It is capable of forming dense populations especially on the banks of water courses and may encroach into moist pasture and grassland (Parsons & Cuthbertson 2001). It is not yet as extensively naturalised or as aggressive as the related Tutsan (Hypericum androsaemum) and St John's Wort, although, without management has the potential to become more problematic (Muyt 2002). Whilst unlikely to establish in regularly cultivated areas, it has demonstrated a capacity to invade pasture in southern Tasmania. Whilst this effect is likely to be limited to poorly maintained pastures, the consequence of land owners failing to control the plant would include a larger source of seed for potential distribution to natural areas.

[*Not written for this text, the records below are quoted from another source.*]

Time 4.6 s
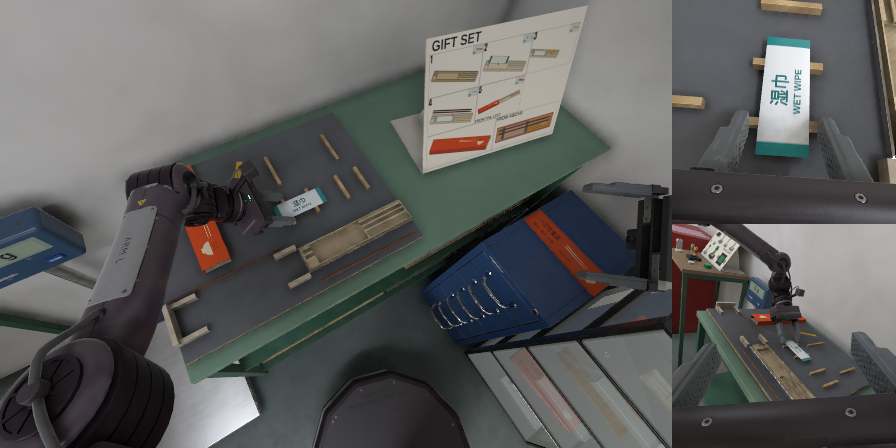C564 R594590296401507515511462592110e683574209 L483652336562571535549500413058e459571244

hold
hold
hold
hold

St Peter's Wort is not commonly described as invasive in natural environments but may displace native riparian species in disturbed situations. Groves et al. (2003) lists it as an environmental weed. It is recorded as a potential threat to one or more native vegetation formations in Victoria (Carr et al. 1992).


St Peter's Wort is a native of Europe, western Asia and northern Africa (Navie 2004). It is frequent throughout the British Isles except for northern Scotland (Stace 1991).


Early records of St Peter's Wort include a listing in an 1865 catalogue of plants grown in the Royal Society's Garden in Hobart (now Royal Tasmanian Botanical Gardens). It was first recorded in Victoria in 1920 and as naturalised in 1965 (Parsons & Cuthbertson 2001). Records held by the Tasmanian Herbarium indicate that it was first recorded as naturalised in Tasmania in 1982.